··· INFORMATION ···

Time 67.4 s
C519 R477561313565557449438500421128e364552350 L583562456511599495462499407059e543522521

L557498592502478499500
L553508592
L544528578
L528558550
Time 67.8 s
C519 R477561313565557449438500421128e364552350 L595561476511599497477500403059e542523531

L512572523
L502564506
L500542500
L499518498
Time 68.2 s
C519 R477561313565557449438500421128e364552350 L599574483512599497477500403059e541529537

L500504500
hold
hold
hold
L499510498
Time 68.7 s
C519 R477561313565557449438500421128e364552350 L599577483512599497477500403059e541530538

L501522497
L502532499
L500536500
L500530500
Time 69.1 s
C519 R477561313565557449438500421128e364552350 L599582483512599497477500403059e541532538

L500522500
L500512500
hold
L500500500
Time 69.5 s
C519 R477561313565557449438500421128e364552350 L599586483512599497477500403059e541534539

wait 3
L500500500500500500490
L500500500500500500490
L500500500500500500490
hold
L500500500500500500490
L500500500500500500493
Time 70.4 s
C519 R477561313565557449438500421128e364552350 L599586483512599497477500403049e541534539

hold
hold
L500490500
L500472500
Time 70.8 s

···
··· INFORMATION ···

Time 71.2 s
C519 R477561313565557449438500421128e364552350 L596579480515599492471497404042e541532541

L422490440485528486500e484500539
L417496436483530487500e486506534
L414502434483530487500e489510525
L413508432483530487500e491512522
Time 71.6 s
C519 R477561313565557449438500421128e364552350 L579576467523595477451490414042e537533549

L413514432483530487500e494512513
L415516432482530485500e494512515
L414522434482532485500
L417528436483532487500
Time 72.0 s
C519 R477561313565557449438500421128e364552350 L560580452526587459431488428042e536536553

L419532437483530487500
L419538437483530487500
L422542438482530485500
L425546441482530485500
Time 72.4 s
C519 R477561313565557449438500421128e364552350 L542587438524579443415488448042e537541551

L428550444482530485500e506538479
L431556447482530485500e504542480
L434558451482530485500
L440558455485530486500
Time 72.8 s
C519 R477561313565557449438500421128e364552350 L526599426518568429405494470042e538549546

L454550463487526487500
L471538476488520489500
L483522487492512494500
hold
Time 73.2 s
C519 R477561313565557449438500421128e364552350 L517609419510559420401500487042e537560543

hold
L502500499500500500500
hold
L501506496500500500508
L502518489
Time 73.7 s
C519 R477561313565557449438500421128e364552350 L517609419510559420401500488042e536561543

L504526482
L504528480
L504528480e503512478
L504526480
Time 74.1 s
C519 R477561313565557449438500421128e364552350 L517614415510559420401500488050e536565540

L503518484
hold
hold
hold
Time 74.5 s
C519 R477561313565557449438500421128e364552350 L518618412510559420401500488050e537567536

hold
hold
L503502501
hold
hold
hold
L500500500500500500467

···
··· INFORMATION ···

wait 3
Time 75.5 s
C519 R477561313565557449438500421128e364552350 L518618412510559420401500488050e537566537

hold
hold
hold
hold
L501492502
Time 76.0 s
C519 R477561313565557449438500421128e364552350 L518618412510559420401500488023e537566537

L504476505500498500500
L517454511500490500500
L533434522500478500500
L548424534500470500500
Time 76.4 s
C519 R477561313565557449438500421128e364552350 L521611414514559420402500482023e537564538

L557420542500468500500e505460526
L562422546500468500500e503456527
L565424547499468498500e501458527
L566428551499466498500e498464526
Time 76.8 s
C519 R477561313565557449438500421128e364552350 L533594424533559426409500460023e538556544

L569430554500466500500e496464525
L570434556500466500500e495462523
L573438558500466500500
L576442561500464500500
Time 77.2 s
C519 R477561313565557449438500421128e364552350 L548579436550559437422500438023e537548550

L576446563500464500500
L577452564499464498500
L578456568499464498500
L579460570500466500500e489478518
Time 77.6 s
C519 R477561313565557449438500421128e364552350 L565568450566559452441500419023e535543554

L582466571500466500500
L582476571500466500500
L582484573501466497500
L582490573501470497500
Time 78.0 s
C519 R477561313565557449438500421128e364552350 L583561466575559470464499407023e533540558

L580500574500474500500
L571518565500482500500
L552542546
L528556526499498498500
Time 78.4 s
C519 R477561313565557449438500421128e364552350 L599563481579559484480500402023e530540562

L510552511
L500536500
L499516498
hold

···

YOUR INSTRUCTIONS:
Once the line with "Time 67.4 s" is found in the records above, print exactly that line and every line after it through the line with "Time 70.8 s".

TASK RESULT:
Time 67.4 s
C519 R477561313565557449438500421128e364552350 L583562456511599495462499407059e543522521

L557498592502478499500
L553508592
L544528578
L528558550
Time 67.8 s
C519 R477561313565557449438500421128e364552350 L595561476511599497477500403059e542523531

L512572523
L502564506
L500542500
L499518498
Time 68.2 s
C519 R477561313565557449438500421128e364552350 L599574483512599497477500403059e541529537

L500504500
hold
hold
hold
L499510498
Time 68.7 s
C519 R477561313565557449438500421128e364552350 L599577483512599497477500403059e541530538

L501522497
L502532499
L500536500
L500530500
Time 69.1 s
C519 R477561313565557449438500421128e364552350 L599582483512599497477500403059e541532538

L500522500
L500512500
hold
L500500500
Time 69.5 s
C519 R477561313565557449438500421128e364552350 L599586483512599497477500403059e541534539

wait 3
L500500500500500500490
L500500500500500500490
L500500500500500500490
hold
L500500500500500500490
L500500500500500500493
Time 70.4 s
C519 R477561313565557449438500421128e364552350 L599586483512599497477500403049e541534539

hold
hold
L500490500
L500472500
Time 70.8 s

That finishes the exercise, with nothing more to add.